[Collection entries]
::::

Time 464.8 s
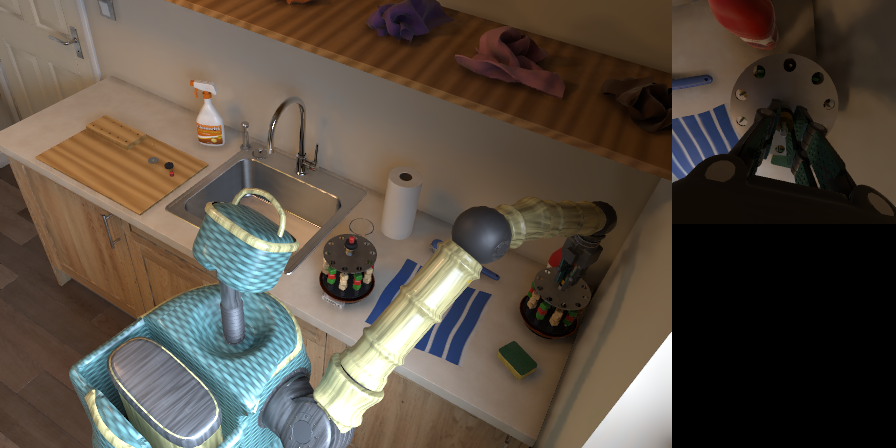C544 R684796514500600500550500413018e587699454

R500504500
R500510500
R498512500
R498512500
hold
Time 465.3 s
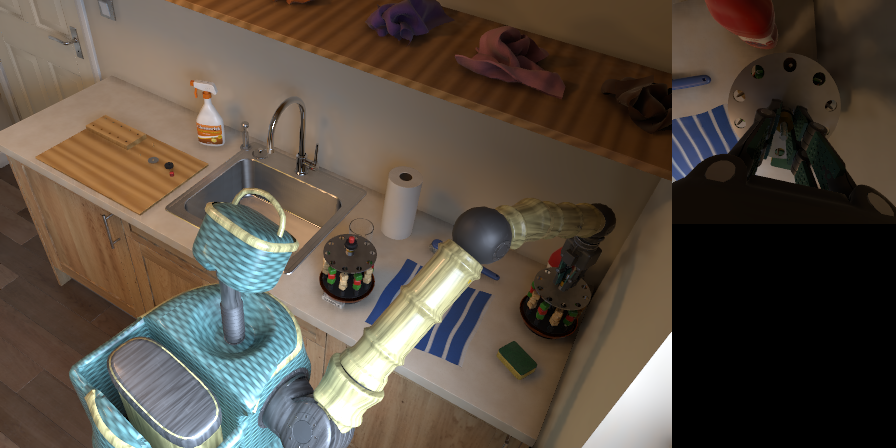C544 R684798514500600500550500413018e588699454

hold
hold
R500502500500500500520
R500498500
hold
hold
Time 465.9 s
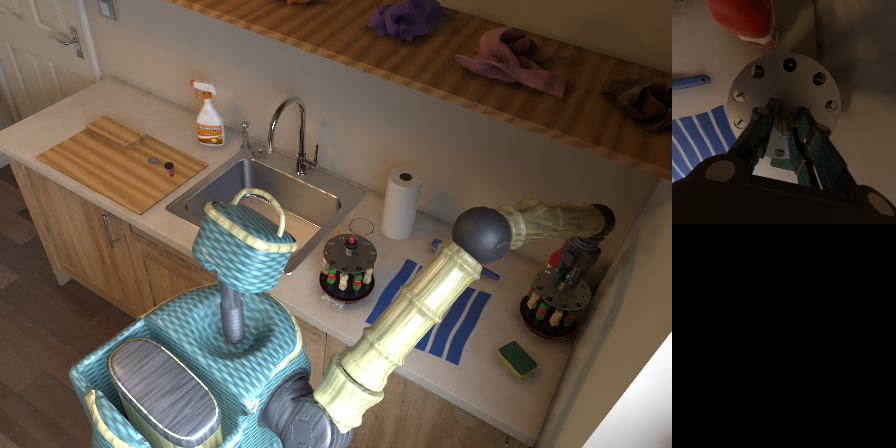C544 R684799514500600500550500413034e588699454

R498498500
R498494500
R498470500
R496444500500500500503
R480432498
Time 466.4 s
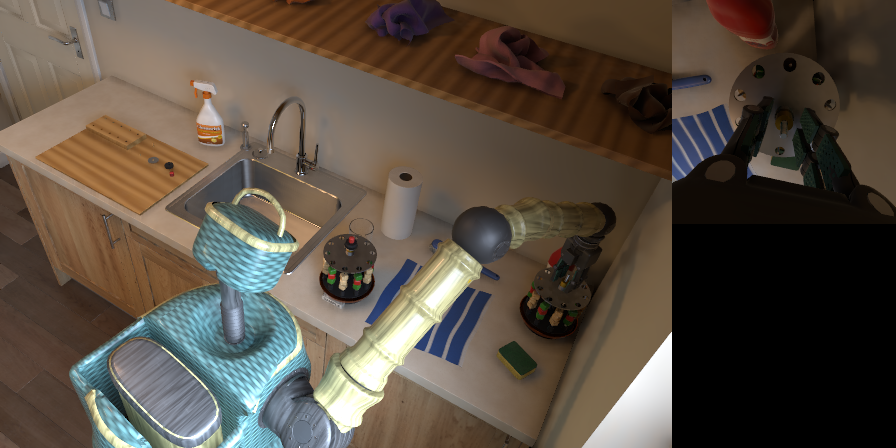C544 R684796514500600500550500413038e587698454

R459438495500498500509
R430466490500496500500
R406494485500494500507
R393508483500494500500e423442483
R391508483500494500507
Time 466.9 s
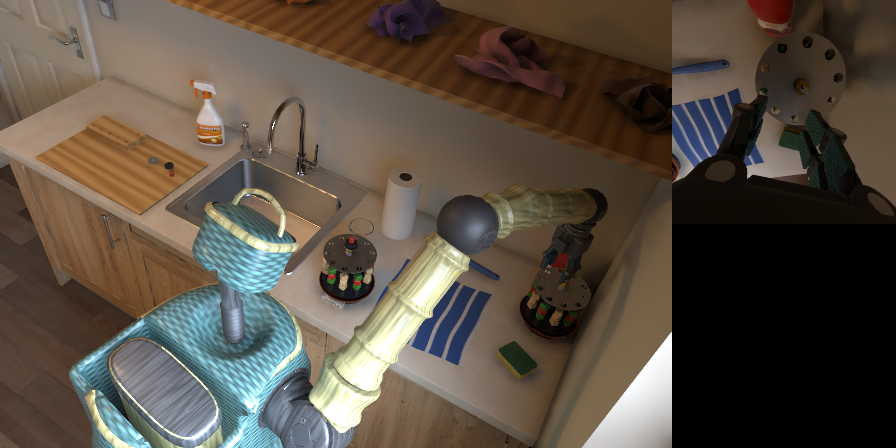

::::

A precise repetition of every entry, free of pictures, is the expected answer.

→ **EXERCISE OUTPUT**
Time 464.8 s
C544 R684796514500600500550500413018e587699454

R500504500
R500510500
R498512500
R498512500
hold
Time 465.3 s
C544 R684798514500600500550500413018e588699454

hold
hold
R500502500500500500520
R500498500
hold
hold
Time 465.9 s
C544 R684799514500600500550500413034e588699454

R498498500
R498494500
R498470500
R496444500500500500503
R480432498
Time 466.4 s
C544 R684796514500600500550500413038e587698454

R459438495500498500509
R430466490500496500500
R406494485500494500507
R393508483500494500500e423442483
R391508483500494500507
Time 466.9 s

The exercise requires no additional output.